Con la que está cayendo y probablemente por eso, la Mesa del Congreso ha dedicado dos resoluciones al importante asunto de sor Maravillas. La primera para acordar la erección, con perdón, de una placa conmemorativa de la vida y muerte de una monja desconocida en el Congreso y la segunda, obviamente, para desdecirse del despropósito.
Reconozco la ignorancia en materia de santoral y miscelánea conventual. No tenía ni tengo idea de quien fue esta señora ni los méritos que la adornan para subir a los altares de la Iglesia Católica. Todo eso carece de interés.
En fin, no creí que llegaría a ver esto en la España aconfesional. En las iglesias, recintos privados e incluso públicos, por no exagerar, parece comprensible instalar efigies y demás estampas. Ya se sabe que en España a nada que se haga algo especial te ponen una placa. Pero en el Congreso, en el lugar en que la ley consagra el pluralismo civil. En el espacio más solemne de un estado aconfesional hay que desvariar mucho para pensar que se puede poner un cuadro a esa monja entre próceres civiles españoles que han escrito páginas de la historia de España.
Los símbolos religiosos ocupando espacios civiles que albergan a la representación plural de la ciudadanía sobran. La religión y las creencias que la sustentan pertenecen al estricto ámbito privado.

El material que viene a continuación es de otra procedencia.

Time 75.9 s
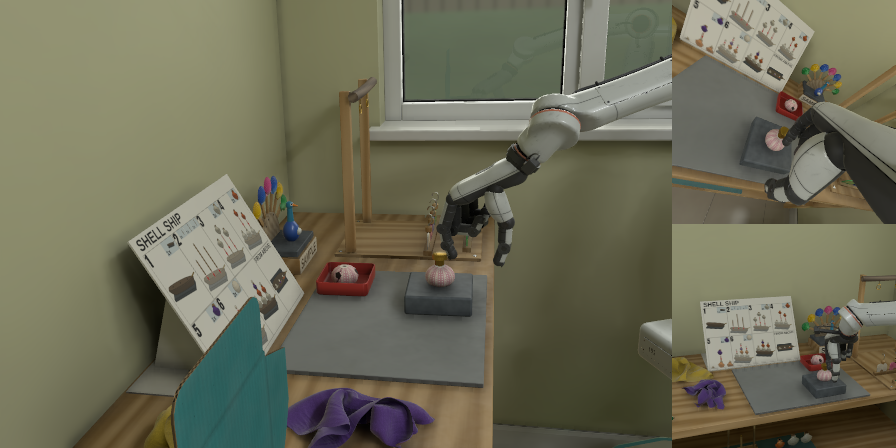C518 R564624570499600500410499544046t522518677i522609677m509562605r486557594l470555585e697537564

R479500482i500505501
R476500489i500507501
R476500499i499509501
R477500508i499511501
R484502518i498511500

Pasar la religión al ámbito de lo público y de lo oficial es discriminar en razón de fe religiosa. Sobran los crucifijos en las escuelas públicas. Es grotesco que otro presida la mesita de la Constitución cuando prometen sus cargos los ministros. Jurar por Dios cumplir con los deberes de un cargo público civil es juntar churras con merinas, debería excluirse de las fórmulas protocolarias. Y en esto no hay derechas ni izquierdas. Es cuestión de respeto. La religión, insisto, es un asunto privado aún más, íntimo. Y resulta casi obsceno exhibirlo impúdicamente en público y frente a un público que no tiene que practicar obligatoriamente un rito religioso. Y va también por las procesiones y los pregones.